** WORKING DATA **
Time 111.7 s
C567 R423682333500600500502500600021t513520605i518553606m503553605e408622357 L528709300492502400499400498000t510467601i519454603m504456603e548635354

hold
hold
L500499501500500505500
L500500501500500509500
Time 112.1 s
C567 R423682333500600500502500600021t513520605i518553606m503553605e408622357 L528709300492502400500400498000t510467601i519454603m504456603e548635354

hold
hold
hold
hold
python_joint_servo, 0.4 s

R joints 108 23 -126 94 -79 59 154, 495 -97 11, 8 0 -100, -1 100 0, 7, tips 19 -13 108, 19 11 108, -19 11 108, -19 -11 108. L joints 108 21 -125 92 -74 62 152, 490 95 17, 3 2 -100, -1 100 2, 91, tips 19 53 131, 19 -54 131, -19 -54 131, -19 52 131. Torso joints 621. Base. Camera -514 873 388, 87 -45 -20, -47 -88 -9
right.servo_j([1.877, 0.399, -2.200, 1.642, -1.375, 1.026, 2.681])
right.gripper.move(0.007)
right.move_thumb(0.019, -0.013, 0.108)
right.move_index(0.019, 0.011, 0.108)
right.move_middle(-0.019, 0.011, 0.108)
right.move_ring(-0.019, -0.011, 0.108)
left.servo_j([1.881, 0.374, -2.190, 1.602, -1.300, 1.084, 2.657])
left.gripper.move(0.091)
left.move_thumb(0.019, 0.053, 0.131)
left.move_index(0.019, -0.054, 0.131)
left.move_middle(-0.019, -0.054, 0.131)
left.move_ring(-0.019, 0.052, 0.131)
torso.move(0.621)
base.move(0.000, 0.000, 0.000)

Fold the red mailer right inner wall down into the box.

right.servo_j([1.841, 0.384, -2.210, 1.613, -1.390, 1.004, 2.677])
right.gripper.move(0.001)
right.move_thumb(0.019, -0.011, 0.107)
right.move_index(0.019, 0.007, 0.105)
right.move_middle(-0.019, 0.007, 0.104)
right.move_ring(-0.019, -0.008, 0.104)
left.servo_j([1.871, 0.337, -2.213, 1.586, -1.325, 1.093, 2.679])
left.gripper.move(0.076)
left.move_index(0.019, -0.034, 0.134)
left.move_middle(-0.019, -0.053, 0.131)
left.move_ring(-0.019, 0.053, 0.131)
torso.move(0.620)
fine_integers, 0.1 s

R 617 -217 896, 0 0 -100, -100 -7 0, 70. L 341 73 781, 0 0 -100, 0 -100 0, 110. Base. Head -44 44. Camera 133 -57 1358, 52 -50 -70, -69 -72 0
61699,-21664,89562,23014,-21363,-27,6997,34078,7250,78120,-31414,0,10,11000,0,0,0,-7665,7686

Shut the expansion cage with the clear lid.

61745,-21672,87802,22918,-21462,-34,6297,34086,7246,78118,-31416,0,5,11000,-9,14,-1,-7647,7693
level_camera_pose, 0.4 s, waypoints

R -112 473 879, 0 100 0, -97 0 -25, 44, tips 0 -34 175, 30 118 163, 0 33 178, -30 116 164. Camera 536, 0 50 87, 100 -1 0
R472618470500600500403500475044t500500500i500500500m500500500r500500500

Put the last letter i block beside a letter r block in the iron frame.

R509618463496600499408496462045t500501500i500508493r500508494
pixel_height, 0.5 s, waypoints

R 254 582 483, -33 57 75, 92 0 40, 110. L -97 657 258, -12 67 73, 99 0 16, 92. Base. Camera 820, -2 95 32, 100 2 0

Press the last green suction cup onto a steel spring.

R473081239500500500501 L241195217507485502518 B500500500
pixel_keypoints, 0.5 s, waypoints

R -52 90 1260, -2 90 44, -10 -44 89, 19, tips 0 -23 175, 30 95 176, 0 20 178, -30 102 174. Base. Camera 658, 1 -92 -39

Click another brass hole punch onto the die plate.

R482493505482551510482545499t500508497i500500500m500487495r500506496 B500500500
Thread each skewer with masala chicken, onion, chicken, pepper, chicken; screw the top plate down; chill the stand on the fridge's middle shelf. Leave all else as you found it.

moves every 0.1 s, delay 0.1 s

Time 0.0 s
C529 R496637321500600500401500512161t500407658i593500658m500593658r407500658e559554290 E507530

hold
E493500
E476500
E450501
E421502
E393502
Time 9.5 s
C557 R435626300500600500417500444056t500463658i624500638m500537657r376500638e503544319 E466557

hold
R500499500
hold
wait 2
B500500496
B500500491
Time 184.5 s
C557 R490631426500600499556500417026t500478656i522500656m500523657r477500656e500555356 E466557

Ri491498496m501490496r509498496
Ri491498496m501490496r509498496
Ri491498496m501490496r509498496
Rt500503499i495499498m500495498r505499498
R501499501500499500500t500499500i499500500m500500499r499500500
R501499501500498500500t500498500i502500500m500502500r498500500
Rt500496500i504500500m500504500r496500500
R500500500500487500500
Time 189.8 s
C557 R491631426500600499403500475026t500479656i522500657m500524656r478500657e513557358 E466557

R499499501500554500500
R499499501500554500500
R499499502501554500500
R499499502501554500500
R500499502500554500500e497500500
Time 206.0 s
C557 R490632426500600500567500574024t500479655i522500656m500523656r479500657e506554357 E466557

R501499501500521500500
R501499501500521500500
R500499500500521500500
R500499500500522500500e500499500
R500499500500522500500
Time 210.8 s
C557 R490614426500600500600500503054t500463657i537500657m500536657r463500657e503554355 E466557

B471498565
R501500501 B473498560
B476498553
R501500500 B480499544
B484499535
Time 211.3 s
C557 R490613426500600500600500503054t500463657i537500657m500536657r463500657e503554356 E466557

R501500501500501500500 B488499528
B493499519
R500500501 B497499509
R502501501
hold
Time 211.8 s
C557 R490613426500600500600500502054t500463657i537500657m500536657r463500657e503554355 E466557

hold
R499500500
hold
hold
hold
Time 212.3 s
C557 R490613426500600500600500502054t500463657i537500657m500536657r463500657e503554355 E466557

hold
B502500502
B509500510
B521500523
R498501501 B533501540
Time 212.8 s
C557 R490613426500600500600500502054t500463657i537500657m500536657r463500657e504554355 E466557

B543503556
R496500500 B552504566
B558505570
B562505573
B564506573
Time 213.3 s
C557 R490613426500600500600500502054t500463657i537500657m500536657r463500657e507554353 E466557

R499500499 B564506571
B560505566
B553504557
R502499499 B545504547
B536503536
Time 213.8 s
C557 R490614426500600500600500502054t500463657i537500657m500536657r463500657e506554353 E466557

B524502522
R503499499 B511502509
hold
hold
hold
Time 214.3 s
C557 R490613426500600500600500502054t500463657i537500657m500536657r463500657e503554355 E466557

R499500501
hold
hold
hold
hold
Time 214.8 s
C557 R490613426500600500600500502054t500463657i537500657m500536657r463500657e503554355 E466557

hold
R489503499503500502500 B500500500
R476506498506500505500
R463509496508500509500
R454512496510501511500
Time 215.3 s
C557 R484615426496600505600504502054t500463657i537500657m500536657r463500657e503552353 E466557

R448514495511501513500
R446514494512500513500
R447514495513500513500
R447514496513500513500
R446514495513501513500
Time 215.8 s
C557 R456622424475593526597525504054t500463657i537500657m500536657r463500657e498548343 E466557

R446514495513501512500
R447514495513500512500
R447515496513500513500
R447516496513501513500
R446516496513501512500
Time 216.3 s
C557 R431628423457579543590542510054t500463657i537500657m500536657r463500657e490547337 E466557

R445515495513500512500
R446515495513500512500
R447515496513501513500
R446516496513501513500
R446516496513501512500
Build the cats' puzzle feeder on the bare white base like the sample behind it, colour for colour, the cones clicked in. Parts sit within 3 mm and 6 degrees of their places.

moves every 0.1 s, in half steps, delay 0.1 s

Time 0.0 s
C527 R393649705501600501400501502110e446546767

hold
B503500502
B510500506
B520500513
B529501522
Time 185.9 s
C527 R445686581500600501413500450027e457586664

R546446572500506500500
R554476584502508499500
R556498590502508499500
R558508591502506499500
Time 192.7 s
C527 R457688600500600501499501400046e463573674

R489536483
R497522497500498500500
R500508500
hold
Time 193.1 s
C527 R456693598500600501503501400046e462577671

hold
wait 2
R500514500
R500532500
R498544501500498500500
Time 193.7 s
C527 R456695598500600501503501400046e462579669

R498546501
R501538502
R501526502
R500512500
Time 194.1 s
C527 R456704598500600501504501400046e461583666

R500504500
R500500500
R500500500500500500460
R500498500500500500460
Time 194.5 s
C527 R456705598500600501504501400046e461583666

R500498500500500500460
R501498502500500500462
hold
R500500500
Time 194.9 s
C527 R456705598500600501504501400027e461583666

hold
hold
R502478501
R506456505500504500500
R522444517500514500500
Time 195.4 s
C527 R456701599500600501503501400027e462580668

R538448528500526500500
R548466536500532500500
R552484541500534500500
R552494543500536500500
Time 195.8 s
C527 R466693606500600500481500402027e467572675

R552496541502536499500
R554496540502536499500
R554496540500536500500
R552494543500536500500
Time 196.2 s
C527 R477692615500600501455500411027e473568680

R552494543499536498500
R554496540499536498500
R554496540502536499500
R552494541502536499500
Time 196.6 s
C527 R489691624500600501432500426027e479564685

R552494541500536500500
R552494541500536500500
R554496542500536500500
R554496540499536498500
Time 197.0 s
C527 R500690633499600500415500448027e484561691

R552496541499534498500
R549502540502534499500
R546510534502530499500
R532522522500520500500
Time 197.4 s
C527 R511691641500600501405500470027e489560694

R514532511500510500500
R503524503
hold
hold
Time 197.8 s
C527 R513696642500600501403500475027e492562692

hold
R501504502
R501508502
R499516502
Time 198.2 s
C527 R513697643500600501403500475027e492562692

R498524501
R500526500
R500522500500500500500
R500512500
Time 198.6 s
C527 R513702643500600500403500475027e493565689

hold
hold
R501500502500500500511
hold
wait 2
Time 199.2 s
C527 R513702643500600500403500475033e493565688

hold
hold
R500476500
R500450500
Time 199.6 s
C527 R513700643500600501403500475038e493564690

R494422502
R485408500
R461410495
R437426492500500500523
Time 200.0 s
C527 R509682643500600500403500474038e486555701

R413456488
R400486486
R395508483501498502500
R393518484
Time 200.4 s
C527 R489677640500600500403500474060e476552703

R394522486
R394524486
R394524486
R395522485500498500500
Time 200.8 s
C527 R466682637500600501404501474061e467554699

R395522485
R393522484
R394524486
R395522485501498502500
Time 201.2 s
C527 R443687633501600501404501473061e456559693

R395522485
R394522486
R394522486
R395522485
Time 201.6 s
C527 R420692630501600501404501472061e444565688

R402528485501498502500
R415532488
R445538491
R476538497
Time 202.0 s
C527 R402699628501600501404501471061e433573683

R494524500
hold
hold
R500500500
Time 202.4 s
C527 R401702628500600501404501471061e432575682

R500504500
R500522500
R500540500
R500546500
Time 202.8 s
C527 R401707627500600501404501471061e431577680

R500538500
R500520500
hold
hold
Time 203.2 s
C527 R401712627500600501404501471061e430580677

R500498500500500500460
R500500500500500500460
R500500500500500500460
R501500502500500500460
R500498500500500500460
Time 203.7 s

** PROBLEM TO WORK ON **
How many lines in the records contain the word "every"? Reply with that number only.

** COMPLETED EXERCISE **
2